"23 Contemporary Writers You Should Have Read by Now" (redux)

I just noticed—though it’s been up for months—that Reader’s Digest has revised and updated the article “23 Contemporary Writers You Should Have Read by Now” that they first ran in 2014. I’m happy (and relieved) that they kept me on the list. The company still wows me, to say the least. Coincidentally, I’ve just started reading Brown Girls, Brownstones by Paule Marshall, who is one of the 23. It’s so beautiful, and I can’t believe it’s taken me my life this far to read it.

"USE YOUR INSIDE VOICE"

“Use Your Inside Voice” is a craft essay of mine—first given as a lecture at the Tin House Summer Workshop-- that’s just been published in the September 2020 issue of AWP’s The Writer’s Chronicle. In it, I discuss the techniques writers use to convey interiority in fiction, using examples from Mme. de Lafayette, Jane Austen, George Eliot, Virginia Woolf, and Elena Ferrante. Unfortunately, I can’t supply a link; the article doesn’t seem to be available online, but perhaps may be at some later date!

ANNOUNCING TWO NEW BOOKS IN 2021!

I’m very pleased to report that I’ll be publishing two new books in 2021. The first, on George Eliot’s Middlemarch, is part of Ig Publishing’s Bookmarked series, which has previously brought out these volumes (PLEASE read Steve Almond’s on Stoner; it’s incredible). The second is a novel for middle-grade readers, entitled MATASHA, and will also be published by Ig. More info to come.

[Update, March 2021: the Bookmarked volume—titled Middlemarch and the Imperfect Life—is now scheduled for February 2022. That same month will also see the publication of a Bookmarked on Mrs. Dalloway by the extraordinary Robin Black. Matasha will drop on June 1, 2021.]

ELEVEN HOURS Wiki Video

This is one of the more unusual manifestations of attention for Eleven Hours that I’ve seen. (Naturally, I am happy for almost all attention.) Somehow the novel has popped up on a wiki video site list of “10 Powerful Reads That Explore Modern Femininity.” I say unusual because the video seems narrated by a non-human entity and has for me a sort of cyborg feel to it, but the other entries on the list are intriguing, and so was seeing what images someone chose to illustrate my novel.
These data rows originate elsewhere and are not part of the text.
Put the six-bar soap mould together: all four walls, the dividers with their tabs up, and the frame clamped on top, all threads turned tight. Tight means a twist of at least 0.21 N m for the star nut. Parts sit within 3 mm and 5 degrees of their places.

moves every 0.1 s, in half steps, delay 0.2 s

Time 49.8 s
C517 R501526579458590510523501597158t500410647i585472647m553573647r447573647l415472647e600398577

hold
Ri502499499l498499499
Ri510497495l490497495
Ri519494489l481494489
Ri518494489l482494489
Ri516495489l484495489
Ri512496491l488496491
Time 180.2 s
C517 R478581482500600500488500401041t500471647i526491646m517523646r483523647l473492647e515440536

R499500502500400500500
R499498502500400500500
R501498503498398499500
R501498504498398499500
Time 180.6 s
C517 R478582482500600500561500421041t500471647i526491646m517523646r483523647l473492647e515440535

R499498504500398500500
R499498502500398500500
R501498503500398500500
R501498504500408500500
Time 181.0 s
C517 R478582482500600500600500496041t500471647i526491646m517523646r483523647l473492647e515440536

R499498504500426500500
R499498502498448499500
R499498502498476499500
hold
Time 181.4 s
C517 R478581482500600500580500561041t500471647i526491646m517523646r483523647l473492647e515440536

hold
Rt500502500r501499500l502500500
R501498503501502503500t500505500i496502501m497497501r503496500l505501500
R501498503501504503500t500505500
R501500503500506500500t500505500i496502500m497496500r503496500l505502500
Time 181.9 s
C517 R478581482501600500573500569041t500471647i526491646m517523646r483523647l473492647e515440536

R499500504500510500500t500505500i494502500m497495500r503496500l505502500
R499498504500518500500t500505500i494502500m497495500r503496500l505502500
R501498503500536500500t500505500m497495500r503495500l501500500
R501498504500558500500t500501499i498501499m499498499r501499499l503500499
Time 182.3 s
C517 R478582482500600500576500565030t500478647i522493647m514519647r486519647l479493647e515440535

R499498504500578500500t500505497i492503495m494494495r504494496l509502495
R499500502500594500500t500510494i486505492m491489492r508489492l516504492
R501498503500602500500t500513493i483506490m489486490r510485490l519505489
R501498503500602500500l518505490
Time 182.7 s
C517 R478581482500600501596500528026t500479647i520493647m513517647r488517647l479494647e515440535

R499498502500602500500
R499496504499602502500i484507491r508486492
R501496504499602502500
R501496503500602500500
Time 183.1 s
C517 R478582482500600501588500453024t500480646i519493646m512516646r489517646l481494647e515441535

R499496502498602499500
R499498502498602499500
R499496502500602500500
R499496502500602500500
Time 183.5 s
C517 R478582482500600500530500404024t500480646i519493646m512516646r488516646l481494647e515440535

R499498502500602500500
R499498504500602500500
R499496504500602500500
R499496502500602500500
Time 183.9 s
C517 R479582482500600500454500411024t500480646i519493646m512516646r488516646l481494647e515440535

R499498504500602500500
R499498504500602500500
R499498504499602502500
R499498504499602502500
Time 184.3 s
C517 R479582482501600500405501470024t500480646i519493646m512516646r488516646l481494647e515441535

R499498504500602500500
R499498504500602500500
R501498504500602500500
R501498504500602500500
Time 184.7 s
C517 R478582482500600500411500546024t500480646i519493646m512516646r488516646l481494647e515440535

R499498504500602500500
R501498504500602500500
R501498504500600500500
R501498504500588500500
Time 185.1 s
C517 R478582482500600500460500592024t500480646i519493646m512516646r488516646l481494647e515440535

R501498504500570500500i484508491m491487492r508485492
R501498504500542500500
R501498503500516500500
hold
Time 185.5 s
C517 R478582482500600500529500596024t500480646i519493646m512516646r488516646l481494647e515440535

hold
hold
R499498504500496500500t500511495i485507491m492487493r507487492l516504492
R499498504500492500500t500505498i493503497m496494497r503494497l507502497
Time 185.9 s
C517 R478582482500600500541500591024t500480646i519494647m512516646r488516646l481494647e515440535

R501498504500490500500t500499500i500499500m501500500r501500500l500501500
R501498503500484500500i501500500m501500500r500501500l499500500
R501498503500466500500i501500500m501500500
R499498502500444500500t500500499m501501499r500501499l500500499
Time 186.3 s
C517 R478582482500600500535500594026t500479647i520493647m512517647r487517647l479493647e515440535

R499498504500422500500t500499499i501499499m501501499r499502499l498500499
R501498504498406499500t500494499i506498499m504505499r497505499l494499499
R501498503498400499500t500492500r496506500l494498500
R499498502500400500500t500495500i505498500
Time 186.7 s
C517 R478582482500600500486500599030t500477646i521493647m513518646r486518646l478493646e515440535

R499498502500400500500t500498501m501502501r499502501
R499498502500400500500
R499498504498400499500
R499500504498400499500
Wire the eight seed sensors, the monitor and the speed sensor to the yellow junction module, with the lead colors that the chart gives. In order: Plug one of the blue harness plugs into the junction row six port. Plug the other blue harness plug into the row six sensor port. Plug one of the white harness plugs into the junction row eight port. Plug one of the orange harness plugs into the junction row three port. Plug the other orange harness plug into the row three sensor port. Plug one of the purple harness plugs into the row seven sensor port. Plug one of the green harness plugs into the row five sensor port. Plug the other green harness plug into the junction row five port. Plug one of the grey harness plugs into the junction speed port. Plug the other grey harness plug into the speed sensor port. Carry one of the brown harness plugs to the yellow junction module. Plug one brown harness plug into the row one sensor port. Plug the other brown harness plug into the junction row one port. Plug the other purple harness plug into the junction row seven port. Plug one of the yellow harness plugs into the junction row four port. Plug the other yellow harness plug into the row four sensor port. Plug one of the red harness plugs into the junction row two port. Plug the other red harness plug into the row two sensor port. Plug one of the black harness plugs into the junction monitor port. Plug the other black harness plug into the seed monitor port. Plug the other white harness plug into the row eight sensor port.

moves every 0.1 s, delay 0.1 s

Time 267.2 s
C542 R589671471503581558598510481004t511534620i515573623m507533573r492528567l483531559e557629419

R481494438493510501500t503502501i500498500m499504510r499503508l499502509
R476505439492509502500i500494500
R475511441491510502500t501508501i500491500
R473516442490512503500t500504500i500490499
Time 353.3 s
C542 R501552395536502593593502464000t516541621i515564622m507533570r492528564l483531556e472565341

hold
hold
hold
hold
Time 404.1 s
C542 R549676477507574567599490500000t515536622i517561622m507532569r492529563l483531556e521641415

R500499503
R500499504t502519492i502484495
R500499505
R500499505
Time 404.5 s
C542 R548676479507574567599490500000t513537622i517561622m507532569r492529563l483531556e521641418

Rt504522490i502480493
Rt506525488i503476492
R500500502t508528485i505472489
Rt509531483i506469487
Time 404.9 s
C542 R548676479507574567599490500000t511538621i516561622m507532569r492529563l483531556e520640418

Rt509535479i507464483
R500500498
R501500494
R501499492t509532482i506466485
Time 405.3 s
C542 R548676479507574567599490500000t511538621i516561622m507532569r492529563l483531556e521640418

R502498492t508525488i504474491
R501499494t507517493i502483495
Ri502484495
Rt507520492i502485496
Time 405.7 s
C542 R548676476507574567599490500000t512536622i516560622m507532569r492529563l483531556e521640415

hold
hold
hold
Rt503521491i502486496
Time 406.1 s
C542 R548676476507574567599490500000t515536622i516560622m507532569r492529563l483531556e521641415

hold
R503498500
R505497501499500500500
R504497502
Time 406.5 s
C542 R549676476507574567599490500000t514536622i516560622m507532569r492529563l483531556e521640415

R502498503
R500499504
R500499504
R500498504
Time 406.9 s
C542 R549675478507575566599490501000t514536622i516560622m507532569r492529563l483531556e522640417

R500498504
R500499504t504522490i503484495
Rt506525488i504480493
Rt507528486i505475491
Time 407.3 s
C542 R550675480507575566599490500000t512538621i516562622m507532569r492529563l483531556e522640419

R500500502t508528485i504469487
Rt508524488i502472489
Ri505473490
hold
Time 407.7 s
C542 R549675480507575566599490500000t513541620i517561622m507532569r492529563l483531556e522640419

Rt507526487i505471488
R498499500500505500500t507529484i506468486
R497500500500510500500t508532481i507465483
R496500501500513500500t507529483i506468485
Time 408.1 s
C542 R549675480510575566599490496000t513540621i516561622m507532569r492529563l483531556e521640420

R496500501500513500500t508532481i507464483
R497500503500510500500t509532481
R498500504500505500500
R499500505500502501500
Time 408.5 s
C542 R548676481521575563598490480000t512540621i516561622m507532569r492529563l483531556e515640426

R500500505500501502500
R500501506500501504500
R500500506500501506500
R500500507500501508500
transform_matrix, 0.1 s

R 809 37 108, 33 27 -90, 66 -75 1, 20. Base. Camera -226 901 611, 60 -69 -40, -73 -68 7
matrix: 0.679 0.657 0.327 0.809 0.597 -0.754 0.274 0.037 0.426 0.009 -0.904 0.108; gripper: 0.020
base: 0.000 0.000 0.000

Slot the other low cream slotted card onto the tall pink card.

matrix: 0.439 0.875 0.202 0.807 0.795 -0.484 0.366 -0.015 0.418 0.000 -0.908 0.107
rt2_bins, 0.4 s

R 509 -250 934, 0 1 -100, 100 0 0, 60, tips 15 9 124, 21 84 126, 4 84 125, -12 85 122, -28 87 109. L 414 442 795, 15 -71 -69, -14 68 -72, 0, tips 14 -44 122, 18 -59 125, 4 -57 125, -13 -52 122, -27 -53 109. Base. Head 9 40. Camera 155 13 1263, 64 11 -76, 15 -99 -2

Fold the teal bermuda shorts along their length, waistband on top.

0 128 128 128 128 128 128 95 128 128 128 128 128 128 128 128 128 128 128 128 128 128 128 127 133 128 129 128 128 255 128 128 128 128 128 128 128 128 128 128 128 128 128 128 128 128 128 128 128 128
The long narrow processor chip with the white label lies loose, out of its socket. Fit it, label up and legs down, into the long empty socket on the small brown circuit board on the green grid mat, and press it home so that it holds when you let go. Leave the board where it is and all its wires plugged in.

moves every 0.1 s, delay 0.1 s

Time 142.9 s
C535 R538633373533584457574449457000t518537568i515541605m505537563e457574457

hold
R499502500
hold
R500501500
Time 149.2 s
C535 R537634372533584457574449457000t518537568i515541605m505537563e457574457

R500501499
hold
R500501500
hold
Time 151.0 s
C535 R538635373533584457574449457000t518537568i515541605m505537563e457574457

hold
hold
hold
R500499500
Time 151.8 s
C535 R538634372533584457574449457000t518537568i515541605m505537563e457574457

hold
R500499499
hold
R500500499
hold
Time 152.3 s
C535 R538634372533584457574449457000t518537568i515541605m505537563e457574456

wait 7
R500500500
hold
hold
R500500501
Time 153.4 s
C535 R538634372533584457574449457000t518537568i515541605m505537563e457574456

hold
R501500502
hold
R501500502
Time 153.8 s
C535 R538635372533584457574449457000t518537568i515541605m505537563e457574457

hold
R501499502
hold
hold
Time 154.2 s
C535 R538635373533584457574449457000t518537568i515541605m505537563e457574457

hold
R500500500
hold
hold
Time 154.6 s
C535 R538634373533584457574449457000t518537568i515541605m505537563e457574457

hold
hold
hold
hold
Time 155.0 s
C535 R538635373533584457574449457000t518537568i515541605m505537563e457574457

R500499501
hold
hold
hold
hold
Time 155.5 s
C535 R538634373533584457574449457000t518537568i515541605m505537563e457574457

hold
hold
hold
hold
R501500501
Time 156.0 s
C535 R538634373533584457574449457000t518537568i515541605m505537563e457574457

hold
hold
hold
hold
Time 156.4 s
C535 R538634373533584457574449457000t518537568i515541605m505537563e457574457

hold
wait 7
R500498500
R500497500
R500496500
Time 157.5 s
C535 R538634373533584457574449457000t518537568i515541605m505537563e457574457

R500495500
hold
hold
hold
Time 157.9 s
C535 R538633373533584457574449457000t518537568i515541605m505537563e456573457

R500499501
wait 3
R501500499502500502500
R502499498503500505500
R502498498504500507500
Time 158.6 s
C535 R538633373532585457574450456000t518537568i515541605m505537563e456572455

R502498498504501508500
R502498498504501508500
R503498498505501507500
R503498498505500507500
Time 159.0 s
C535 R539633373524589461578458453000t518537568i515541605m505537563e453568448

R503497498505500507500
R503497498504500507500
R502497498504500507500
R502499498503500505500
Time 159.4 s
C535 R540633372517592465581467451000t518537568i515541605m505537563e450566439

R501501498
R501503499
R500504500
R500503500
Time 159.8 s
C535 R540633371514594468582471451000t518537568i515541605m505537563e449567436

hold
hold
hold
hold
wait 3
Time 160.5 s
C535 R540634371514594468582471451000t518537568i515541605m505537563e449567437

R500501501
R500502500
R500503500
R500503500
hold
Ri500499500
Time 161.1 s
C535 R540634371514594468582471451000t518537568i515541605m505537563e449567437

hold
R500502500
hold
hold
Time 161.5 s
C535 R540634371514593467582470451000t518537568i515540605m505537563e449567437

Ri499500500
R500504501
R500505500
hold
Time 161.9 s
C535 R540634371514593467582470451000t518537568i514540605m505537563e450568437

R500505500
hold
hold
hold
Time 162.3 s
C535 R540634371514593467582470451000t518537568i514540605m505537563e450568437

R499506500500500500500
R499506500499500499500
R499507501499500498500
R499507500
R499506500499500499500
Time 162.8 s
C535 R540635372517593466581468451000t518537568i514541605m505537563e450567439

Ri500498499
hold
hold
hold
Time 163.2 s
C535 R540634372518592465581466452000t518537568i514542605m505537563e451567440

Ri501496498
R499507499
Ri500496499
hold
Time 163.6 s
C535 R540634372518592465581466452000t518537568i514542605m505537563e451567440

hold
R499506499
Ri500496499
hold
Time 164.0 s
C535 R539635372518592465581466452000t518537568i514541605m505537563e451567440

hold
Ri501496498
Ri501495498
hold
THE VIRGINS & James Salter

I might have been more comfortable with an article title more along the lines of: "If you liked these great books by men, here are some soulmate volumes by women . . ." but then I don't like a fight. (The intro is actually gentler, and I love the comment about royalties!) I'm very happy to be on this list, side by side with you-know-who.